Der kulturhermeneutische Zugang zum »complex yet humanly basic fact of ›having‹« (4), wie Mathewes und Schweiker ihn verstehen, beschäftigt sich mit den unterschiedlichen soziokulturellen Dynamiken, Logiken und Mustern der Bewertung und nutzt das Konzept des ›Eigentums‹ (bzw. das Etikett des ›Habens‹) als Indifferenzpunkt dieser Dimensionen, und dies in kritischer Absicht: »But we believe that only a robust account of the importance of property and posession in human existence enables us to grasp and respond to the real depth of suffering brought about by systemic forms of injustice« (7).

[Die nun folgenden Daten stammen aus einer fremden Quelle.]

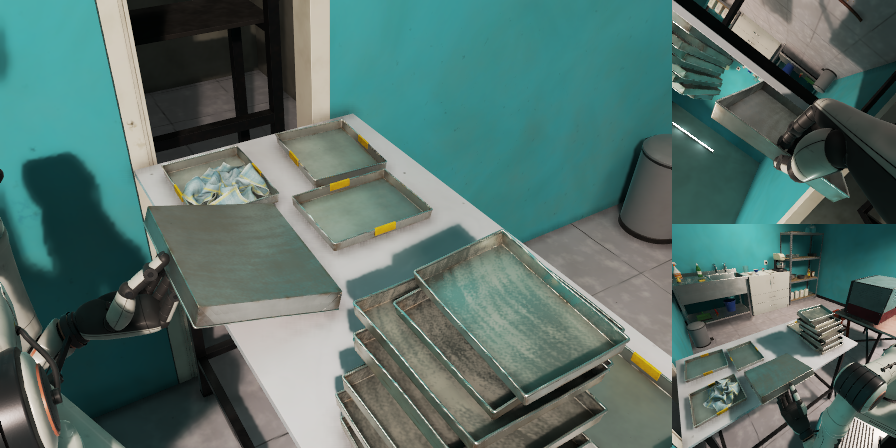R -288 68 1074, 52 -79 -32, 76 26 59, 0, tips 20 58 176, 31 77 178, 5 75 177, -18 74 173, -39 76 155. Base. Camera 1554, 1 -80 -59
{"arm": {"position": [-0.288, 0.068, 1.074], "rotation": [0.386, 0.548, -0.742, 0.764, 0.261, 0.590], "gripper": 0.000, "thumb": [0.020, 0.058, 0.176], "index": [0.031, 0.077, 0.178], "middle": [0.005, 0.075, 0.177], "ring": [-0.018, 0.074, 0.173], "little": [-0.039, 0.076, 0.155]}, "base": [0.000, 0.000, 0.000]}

So sehr dabei die Vermutungen einleuchten, dass das Konzept des ›Habens‹ mit kulturell variablen Bewertungsmustern zusammen hängen dürfte, dass die Wirkungsgeschichte biblischer Bilder, Symbole und Begriffe in der westlichen Kultur zur Formung dessen beigetragen haben mag, was als Eigentum betrachtet wird, und dass weder ein bloßes bekenntnishaftes Beschwören biblischer Bilder noch die humanwissenschaftliche Analyse religiöser Phänomene allein einen gangbaren theologischen Weg zur Zeitdiagnostik in praktischer Absicht abgeben, so wünschenswert wäre es doch zu wissen, inwiefern ›Haben‹ eine ›menschliche Grundrealität‹ (2) darstellt, wie sich eigentlich ›Eigentum‹ und ›Besitz‹ in der Perspektive der Autoren unterscheiden und wie ›Bewertung‹ nun genau mit all diesen Phänomenen zusammenhängt. Auch wäre es schön, man erführe, welche Behauptungen sich auf anthropologische Grundbestände beziehen und welche kulturrelativ zu verstehen sind. Als gemeinsame Bezugspunkte der Beiträge geben die Herausgeber (a) die Untersuchung kultureller Bedeutungs- und Bewertungspraktiken, (b) die Analyse sozialer Dynamiken, Institutionen und Strukturen, (c) die Interpretation der Bedeutsamkeit biblischer Ideen, Texte und Traditionen sowie (d) die Kritik falscher Leitabstraktioen an (10) – eine durchaus opulente Speisekarte. So interessant die einzelnen Aufsätze auch sind, drängt sich angesichts dieser Breite doch die Frage auf, ob eine etwas präzisere Bestimmung des Gegenstandsbereiches für den Band nicht hilfreich gewesen wäre.
Die im ersten Kapitel versammelten Aufsätze, deren Wiedergabe im Einzelnen auch wegen des weiten Themenspektrums hier nicht angezeigt ist, bieten exegetische, kirchengeschichtliche und systematisch-theologische Einsichten zu Themen, die sich vom Eigentumskonzept der zehn Gebote über die Reichtumskritik des Chrysostomus bis zum Problem des modernen religiösen Subjektivismus erstrecken. Die im zweiten Abschnitt zusammengefassten Arbeiten beschäftigen sich mit Körper und Konsum im weitesten Sinne, die im letzten Kapitel schließlich mit Aspekten der Knappheit: Gier, Aufmerksamkeit als knappem Gut, Geiz und Vorsicht.
Insgesamt bietet der Band manche Überraschung und eröffnet neue Perspektiven – wer Überblick oder gar Einführung in das Thema sucht, wird freilich mit Spieß’ Arbeit besser beraten sein.